Even there, the data is bogus because Apple does not issue receipts until the product ships. Slice's charts show receipts through out April, from the 10th. NOT POSSIBLE, because Apple did not start shipping until April 27th. . . and there fore no charges were made and no receipts issued until the last week of April. The bulk of deliveries and charges would have started on May 6th. . . but Slice does not show that. I know because I made my order for two Apple Watches just after midnight on April 10 and all i got was an acknowledgement of my order being received. No receipt. My first receipt came when the first Apple Watch was shipped on May 5th. The second receipt came when the second Watch shipped in second week of June.
Multiple experts have weighed in on this including Forbes, The Motley Fool, Asymco, and Fortune have shot down Slice intelligence conclusions . . . some of them even using Slice's own raw data!
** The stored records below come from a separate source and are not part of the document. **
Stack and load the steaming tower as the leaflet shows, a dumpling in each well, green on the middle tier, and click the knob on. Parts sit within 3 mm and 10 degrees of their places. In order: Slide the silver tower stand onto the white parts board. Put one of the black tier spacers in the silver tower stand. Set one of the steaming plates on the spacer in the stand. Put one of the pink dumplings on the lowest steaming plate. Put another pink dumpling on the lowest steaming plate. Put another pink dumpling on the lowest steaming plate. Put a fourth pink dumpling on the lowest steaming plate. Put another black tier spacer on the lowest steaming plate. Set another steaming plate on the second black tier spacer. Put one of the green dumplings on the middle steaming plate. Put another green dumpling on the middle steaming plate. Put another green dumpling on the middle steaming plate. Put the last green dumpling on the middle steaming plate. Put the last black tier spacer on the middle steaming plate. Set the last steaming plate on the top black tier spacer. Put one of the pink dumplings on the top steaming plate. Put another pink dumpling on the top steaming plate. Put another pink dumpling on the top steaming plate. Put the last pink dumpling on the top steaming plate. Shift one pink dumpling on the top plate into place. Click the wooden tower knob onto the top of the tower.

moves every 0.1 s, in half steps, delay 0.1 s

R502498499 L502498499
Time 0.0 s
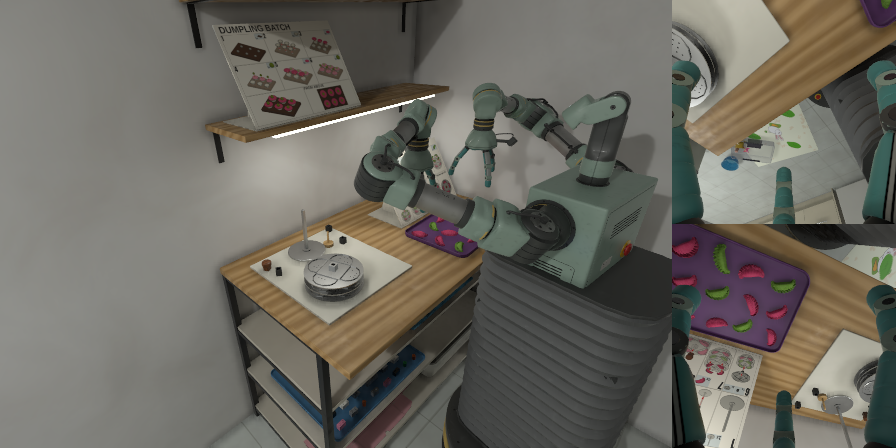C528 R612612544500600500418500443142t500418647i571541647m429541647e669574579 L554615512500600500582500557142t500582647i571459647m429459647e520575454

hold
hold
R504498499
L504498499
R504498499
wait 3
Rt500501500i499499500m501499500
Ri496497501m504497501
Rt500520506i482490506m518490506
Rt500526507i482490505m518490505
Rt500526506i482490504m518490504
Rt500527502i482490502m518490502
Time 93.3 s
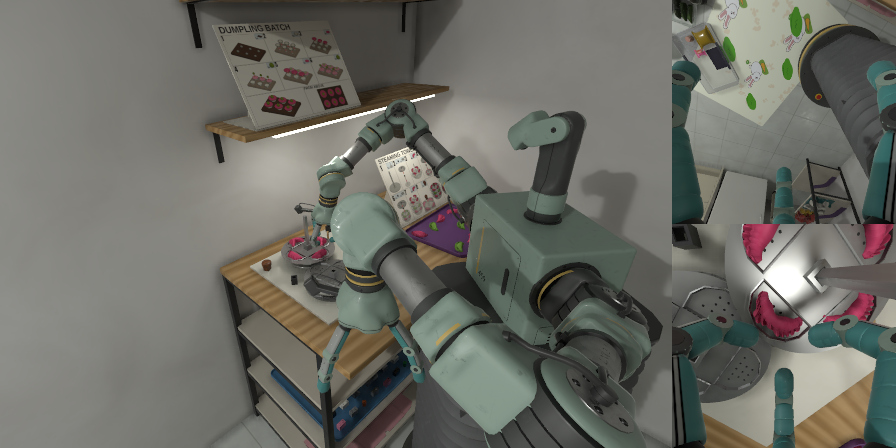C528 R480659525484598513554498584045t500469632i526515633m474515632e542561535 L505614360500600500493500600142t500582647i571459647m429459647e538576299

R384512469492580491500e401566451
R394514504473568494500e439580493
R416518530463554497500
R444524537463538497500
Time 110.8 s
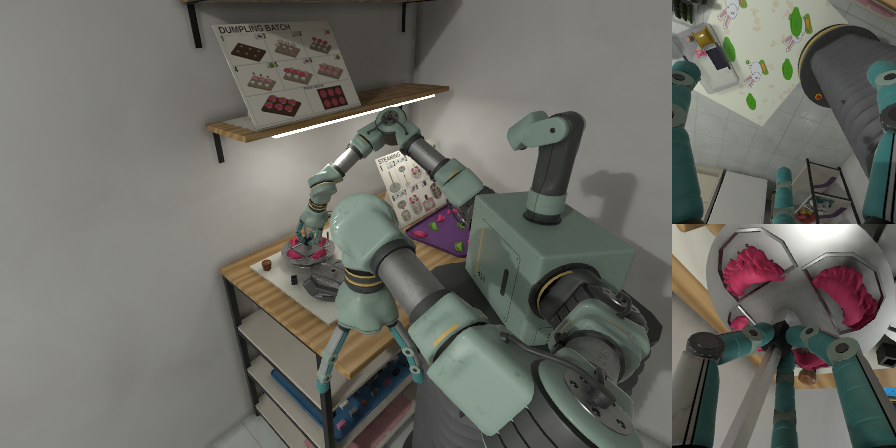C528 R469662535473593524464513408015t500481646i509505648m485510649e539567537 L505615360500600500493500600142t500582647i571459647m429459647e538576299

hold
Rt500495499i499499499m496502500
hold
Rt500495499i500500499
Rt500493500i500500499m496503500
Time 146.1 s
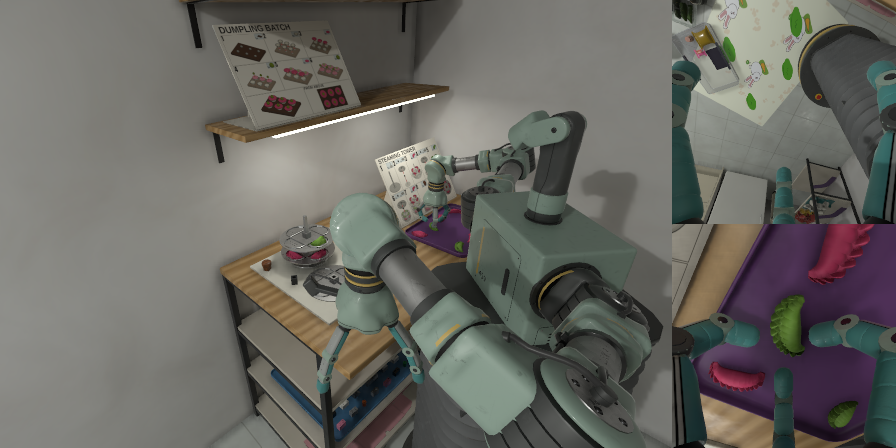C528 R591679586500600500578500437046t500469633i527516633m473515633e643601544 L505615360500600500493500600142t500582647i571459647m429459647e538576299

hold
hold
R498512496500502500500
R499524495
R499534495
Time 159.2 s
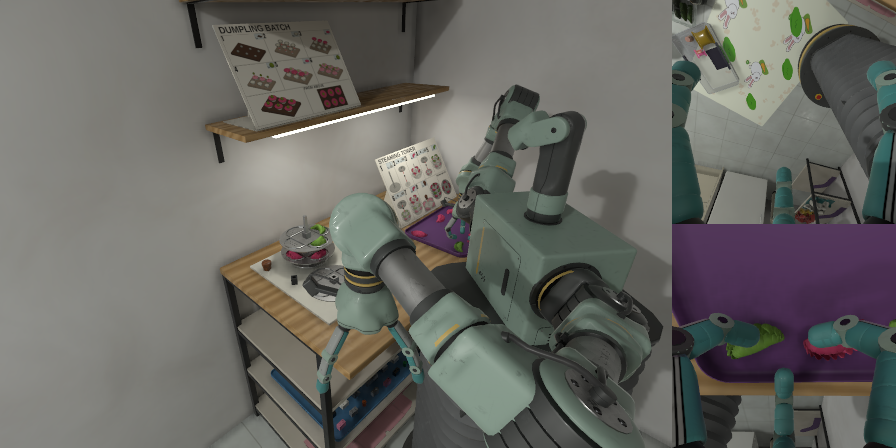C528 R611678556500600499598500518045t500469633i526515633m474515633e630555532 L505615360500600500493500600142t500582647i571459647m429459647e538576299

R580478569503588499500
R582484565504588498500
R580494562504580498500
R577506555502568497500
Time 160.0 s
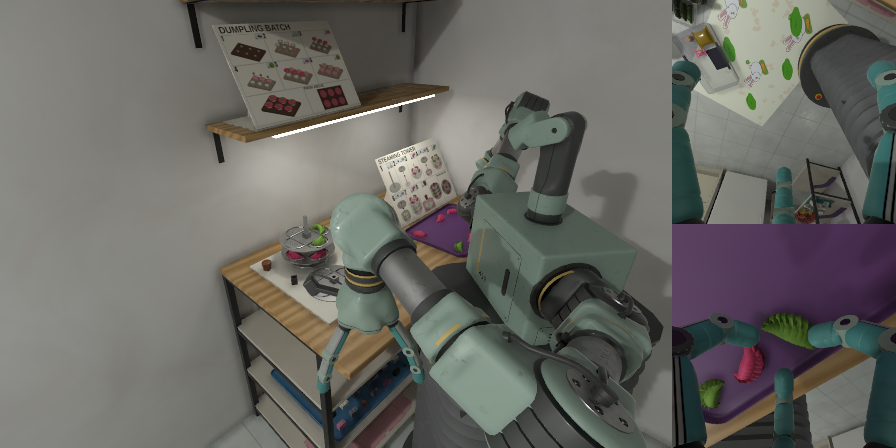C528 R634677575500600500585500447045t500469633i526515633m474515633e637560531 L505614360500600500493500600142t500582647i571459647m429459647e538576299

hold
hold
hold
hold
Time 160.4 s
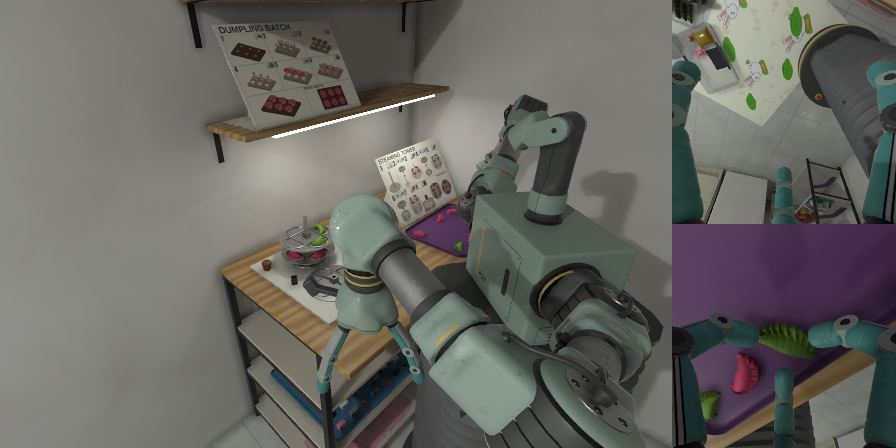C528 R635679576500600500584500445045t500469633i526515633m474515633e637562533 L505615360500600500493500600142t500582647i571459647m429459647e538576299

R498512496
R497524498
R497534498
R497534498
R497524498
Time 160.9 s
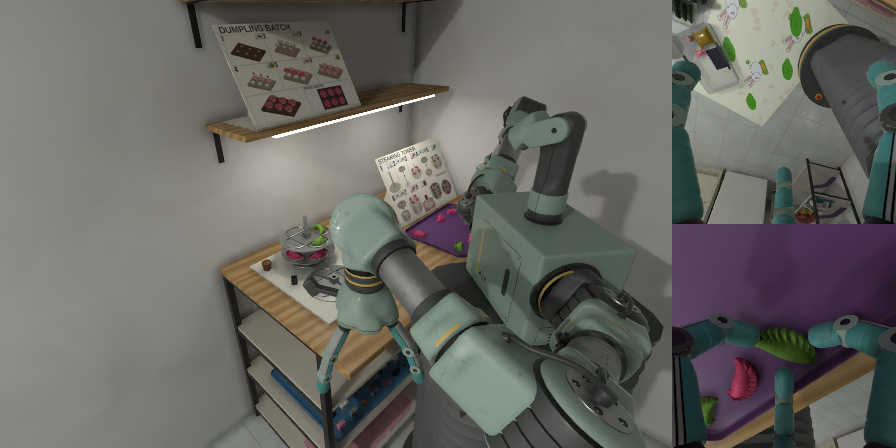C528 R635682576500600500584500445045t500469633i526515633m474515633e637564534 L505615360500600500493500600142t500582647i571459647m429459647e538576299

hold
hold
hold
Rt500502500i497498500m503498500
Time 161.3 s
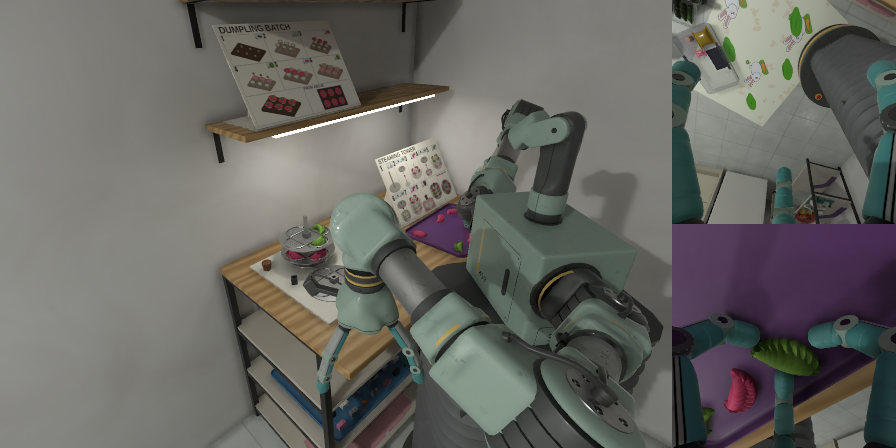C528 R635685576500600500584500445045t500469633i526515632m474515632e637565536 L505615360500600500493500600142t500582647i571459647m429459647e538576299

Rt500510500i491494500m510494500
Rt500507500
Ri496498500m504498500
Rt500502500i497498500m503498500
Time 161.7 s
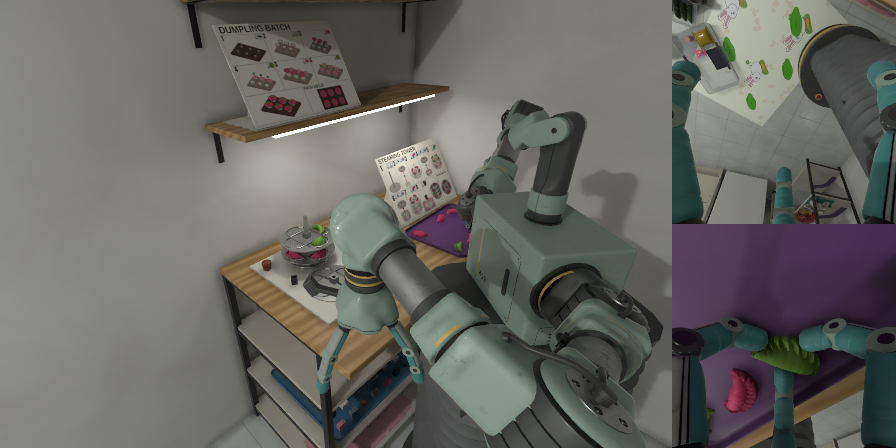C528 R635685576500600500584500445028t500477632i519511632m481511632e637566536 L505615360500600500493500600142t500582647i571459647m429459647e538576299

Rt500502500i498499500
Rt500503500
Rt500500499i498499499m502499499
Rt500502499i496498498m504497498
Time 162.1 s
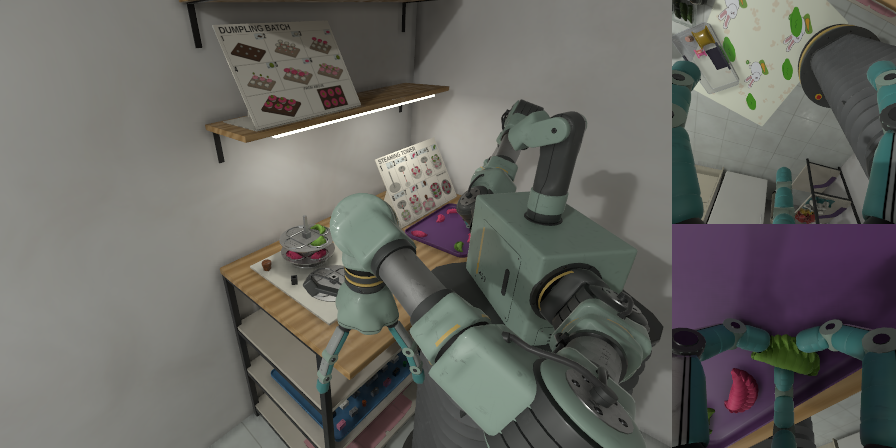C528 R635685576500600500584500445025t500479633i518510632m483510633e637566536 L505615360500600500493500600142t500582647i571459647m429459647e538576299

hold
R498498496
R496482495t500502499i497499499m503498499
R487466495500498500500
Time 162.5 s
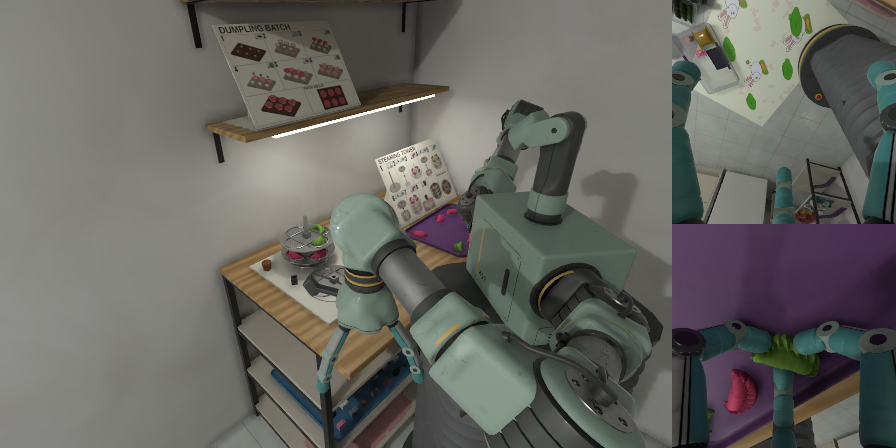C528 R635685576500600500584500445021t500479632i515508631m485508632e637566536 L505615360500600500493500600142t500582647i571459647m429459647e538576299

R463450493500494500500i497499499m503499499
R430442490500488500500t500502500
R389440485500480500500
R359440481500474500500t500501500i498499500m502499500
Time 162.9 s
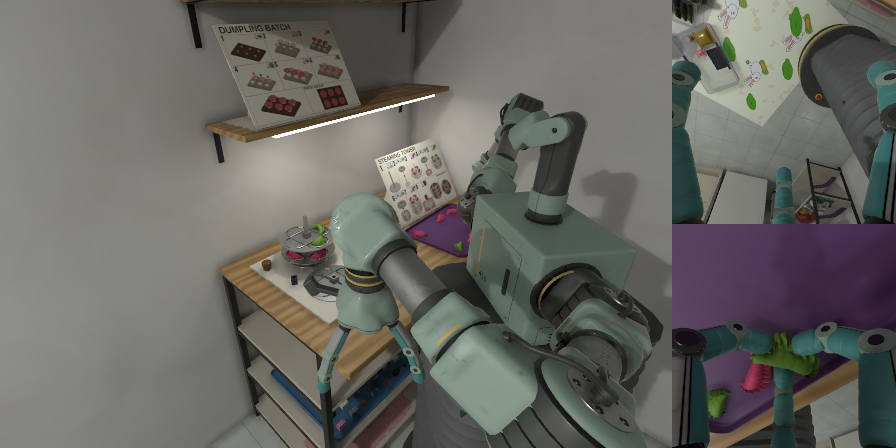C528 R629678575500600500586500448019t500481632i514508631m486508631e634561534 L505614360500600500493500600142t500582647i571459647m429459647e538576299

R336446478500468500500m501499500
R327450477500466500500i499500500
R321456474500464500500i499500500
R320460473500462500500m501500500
Garbage data In, Garbage data out. . . especially using flawed assumptions and misused statistical methodology.
Interesting non-response on your part.
AAPL certainly dropped by about 4% after this feeding frenzy hit and there are reports that some sold at the high, just before this started, and bought back in at the low of around 120. This is typical of what happens with FUD articles like the one engendered by Slice. Somebody made billions on the backs of little guys who panicked.